Toxic effects of d-galactose on thymus and spleen that resemble aging

Figures & data

Figure 1.  Morphological changes in thymus and spleen. Frozen sections (5 μm) of (A) thymic and (B) splenic tissues from young mice that had been injected subcutaneously (SC, daily, for 60 days) with 0.4 mL PBS (control) or d-galactose [0.4 mL of solution (in PBS) prepared—based on weekly measures of animal body weight (BW)—to result in a dosage of 50 mg/kg body BW], as well as from aged (24-month-old) untreated C57BL/6J mice. Sections were stained with H&E (hematoxylin and eosin) and then examined under 100× and 200× magnifications for, respectively. the spleen and thymus samples. Images here are from a representative mouse from each regimen (5 mice/group). In the photos of the thymus sections, “M” and “C” indicate medulla and cortex, respectively; in the spleen section photos, “f “indicates a B-lymphocyte follicle.

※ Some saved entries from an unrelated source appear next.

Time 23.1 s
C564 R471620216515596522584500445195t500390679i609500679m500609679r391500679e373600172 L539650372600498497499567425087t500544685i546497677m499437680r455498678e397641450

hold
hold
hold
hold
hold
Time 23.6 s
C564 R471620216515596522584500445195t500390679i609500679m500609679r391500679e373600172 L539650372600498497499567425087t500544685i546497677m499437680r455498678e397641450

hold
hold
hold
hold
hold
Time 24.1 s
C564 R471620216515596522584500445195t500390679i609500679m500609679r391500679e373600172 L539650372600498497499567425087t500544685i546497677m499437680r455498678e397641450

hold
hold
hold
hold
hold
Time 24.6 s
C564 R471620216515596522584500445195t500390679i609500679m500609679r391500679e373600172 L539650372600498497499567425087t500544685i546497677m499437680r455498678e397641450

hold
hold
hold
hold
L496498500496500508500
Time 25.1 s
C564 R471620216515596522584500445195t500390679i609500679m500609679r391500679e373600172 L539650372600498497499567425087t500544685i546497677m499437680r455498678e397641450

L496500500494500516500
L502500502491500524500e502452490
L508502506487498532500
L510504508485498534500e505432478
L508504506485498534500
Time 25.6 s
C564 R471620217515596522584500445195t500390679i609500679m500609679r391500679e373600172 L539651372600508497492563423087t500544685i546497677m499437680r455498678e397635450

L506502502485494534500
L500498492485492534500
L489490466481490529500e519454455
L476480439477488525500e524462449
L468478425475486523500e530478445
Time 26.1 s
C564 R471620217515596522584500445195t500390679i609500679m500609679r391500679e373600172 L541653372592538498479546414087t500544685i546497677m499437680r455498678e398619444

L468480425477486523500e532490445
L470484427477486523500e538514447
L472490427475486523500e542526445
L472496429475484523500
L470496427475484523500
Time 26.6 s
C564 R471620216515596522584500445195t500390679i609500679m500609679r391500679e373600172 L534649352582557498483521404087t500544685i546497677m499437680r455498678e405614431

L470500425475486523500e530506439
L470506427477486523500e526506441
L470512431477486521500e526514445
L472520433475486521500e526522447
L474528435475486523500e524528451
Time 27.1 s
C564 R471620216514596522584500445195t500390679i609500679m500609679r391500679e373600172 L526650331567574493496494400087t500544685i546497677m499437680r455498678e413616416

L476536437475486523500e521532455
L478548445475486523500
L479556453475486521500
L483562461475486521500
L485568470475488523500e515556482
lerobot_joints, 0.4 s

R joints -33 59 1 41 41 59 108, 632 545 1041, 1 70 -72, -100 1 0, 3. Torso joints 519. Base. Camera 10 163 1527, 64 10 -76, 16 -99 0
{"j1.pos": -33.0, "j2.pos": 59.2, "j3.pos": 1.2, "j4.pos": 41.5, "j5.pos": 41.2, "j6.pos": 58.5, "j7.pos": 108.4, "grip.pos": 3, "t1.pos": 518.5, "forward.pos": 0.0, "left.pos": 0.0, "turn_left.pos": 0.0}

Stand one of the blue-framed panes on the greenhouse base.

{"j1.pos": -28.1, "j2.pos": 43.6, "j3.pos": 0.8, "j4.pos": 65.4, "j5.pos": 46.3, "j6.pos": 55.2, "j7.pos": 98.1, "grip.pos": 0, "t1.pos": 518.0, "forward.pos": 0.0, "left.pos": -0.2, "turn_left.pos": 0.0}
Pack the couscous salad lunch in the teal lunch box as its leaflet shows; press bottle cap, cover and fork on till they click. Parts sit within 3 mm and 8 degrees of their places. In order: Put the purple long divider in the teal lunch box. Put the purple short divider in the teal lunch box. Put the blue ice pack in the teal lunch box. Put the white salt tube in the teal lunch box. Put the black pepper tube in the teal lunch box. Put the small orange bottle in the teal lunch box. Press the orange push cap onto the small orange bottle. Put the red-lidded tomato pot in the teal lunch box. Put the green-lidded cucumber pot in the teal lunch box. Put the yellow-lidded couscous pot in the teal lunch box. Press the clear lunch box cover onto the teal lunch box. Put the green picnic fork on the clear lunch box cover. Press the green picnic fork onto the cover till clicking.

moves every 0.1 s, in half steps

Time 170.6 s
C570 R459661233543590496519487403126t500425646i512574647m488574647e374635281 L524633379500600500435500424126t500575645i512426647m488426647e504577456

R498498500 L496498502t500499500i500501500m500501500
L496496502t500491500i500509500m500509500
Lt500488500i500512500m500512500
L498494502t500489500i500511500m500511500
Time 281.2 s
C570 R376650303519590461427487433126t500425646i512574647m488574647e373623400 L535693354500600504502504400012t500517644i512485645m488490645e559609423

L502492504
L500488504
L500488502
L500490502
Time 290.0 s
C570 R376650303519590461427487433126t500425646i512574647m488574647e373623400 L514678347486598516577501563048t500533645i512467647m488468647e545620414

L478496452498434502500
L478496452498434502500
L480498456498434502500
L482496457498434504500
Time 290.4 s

Figure 2.  Architectural changes of TEC. Frozen sections (5 μm) of thymic tissues from young mice injected SC (daily, for 60 days) with PBS (control) or d-galactose (50 mg/kg BW; see Figure 1 legend for details), as well as from aged (24-month-old) untreated C57BL/6J mice were stained with rabbit anti-keratin-5 and biotin-conjugated anti-keratin-8 antibodies. Immunoreactivity was detected with AF488-conjugated goat anti-rabbit IgG and PE-conjugated streptavidin, respectively, and then observed using a confocal laser scanning microscope. Images are from representative mouse from each of the indicated regimens (5 mice/group).

Figure 3.  Ultrastructural analysis of thymus and spleen. Electron micrograph (1000×) of thymus (upper panel) and spleen (lower panel) from control C57BL/6J mice injected SC (daily, for 60 days) with PBS (n = 4) or d-galactose (50 mg/kg BW; see Figure 1 legend for details) (n = 4), and from aged (24-month-old) control mice (n = 3). 70-nm ultrathin sections of both thymus and spleen were stained with uranyl acetate and lead stain solution, observed with a TEM, and photographed at 1000×. The images here are from a representative mouse from each of the indicated regimens.

Figure 4.  Distribution of autophagic vacuoles in TEC. (A) Electron micrograph (4000×) of thymus from C57BL/6J mice injected SC (daily, for 60 days) with PBS (control; n = 4) or d-galactose (50 mg/kg BW, n = 4; see Figure 1 legend for details), and from aged (24-month-old, n = 3) control mice. 70-nm ultrathin sections were stained with uranyl acetate and lead stain solution and examined using a TEM. An autophagic vacuole (arrow) in thymic epithelial cell is shown (at 4000×). The images here are from a representative mouse from each of the indicated regimens. (B) Total number of TEC in the thymic ultrastructure and autophagic vacuoles in TEC were counted; values shown are mean (± SD) number of autophagic vacuoles/100 TEC counted in samples from each indicated group of mice. *Value significantly different from that seen with the control young mice.

Figure 5.  Flow cytometric analysis of splenocytes. (A) Cell suspensions were obtained from the spleens of young mice (C57BL/6J) injected SC (daily, for 60 days) with PBS (control) or d-galactose (50 mg/kg BW; see Figure 1 legend for details). Cells were then double-stained with FITC-anti-B220 and PE-anti-IgM. The cells were gated on lymphocytes via their forward (FSC) and side-scatter (SSC) properties. Cells were also triple-stained with APC-anti-CD4, FITC-anti-CD44, and PE-anti-CD45RB. The cells were first gated on lymphocytes, and then gated on CD4⁺ cells to observe memory phenotype CD4⁺ T-lymphocytes. (B) Percentages of both B220⁺IgM⁺ double-positive mature B-lymphocytes and CD44^hiCD45RB^low CD4⁺ memory phenotype T-lymphocytes from young control (n = 4) and d-galactose-treated (n = 5) mice. Values shown are the mean (± SD) percentages of each cell type within the examined populations of splenocytes from mice in each indicated treatment regimen.